Am 15.04.2020 um 23:12 schrieb Peter Murray-Rust:
Do you know whether the figures are characters or bitmap images (we find a
lot of this in scientific publications). If they are characters with
non-standard codes , then there's probably only a small number of
characters in each font. We mapped this for some thousands of maths symbols
and I'd guess it's a smaller problem for chess. Alternatively the pieces
may be small bitmapped images Our AMI3 tool , uses PDFBox and stores all
images and removes duplicates, recording the coordinates. It's Open source
and you are welcome to try it.
Mail me if so.
Or share such a file (upload to a sharehoster).

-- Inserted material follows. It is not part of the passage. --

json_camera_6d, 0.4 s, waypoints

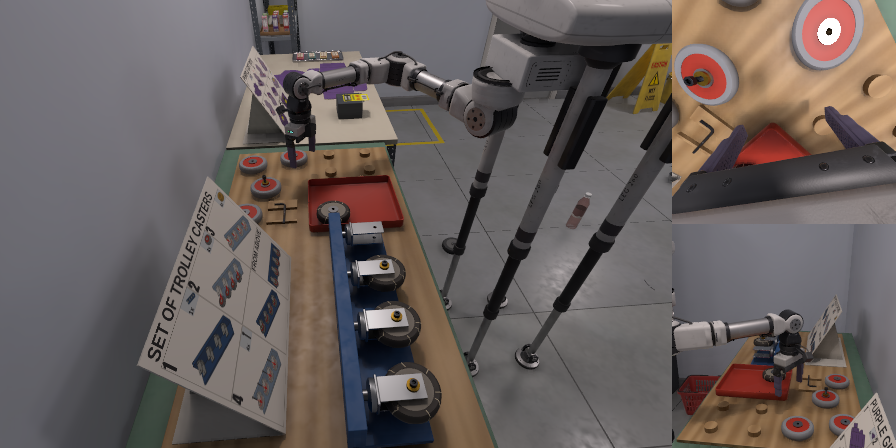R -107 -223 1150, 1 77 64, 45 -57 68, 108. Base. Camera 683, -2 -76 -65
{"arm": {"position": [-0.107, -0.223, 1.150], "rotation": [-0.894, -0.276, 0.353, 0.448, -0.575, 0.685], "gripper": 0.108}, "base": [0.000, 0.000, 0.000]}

If you can't, open it with PDFDebugger and look around until you find
the fonts resources, and tell what you see.
Tilman
P.
On Wed, Apr 15, 2020 at 9:19 PM Fran Rojas <froja...@gmail.com> wrote:
Hello Tilman,
I have just tested the pdf with adobe reader and it neither recognized the
characters.
Then, what would the stragegy be ?
Is there any way that the library returns the images of unrecognized
characters so that the application could make an effort to interpret them
(via a specialized OCR or something like that) ?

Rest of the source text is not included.